Joaquin Phoenix est de la famille des actors studios, technique consistant pour un acteur à s’accaparer toute la vie de son personnage, à s’y plonger complètement. A l’instar d’un Daniel Day-Lewis, le maître en la matière (et du coup l’acteur le plus Oscarisé de l’histoire), qui avait (par exemple) passé six mois perdu dans la nature avant le tournage du Dernier des Mohicans, Phoenix est capable de faire vivre ses personnages et apporte une crédibilité totale au récit.

Dans les trois films de Gray, si les personnages sont en apparence différents, ils ont cependant en commun leur même position à la limite de la rationalité. Ce sont des personnages prêts à sombrer dans la folie, qui n’inspirent pas forcément confiance et sont remplis de mélancolie. Tout Joaquin Phoenix donc, légèrement farfelu et impressionnant quand on le rencontre ! Il remplit son jeu d’une gestion de sa corpulence, de mouvements très contrôlés, maniérés et techniques. La direction que lui donne Gray semble être de peu communiquer verbalement, d’être calme, intime avec le spectateur, pour tout donner dans des scènes fortes. Et puis il y a son regard, bouleversant. Ses yeux gris/bleus relevés par des sourcils épais, à travers lesquels passent la noirceur de ses personnages.

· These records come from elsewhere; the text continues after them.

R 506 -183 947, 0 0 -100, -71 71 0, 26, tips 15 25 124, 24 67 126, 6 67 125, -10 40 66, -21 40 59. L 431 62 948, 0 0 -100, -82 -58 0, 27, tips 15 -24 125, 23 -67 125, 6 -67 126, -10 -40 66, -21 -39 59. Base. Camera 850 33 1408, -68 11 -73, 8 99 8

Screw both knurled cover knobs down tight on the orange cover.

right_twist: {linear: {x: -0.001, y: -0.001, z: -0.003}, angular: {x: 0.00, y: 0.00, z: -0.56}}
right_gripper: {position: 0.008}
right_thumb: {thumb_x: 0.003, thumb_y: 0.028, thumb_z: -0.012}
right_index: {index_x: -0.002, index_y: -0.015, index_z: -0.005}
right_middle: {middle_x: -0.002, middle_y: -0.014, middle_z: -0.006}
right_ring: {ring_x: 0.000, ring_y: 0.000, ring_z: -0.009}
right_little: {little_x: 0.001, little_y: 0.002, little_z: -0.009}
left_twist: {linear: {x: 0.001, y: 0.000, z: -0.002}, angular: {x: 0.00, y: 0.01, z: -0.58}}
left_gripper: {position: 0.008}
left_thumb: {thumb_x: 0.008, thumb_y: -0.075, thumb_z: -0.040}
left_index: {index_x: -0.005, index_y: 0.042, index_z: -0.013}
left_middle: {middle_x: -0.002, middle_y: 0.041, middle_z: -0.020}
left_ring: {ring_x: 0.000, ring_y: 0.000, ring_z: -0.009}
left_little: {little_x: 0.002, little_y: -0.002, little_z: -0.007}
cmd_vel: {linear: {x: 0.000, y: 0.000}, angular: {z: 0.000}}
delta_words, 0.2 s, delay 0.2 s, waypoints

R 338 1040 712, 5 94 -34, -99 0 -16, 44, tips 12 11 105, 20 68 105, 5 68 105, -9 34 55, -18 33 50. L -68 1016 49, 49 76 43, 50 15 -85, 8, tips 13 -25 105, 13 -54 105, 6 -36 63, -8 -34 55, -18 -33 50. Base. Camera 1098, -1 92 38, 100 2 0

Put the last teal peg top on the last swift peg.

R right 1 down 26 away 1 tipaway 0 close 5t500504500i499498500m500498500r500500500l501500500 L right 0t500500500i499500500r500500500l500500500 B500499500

Joaquin Phoenix n’est donc pas un acteur tout terrain. Dans la manière dont il s’approprie ses rôles, on s’aperçoit qu’il choisit toujours des personnages névrosés, rempli de doutes, près à basculer vers la folie ou la violence. Et en ça, James Gray lui a offert trois personnages incroyablement écrits dans lesquels il a pu montrer ce qu’il était : l’un des meilleurs acteurs en activité.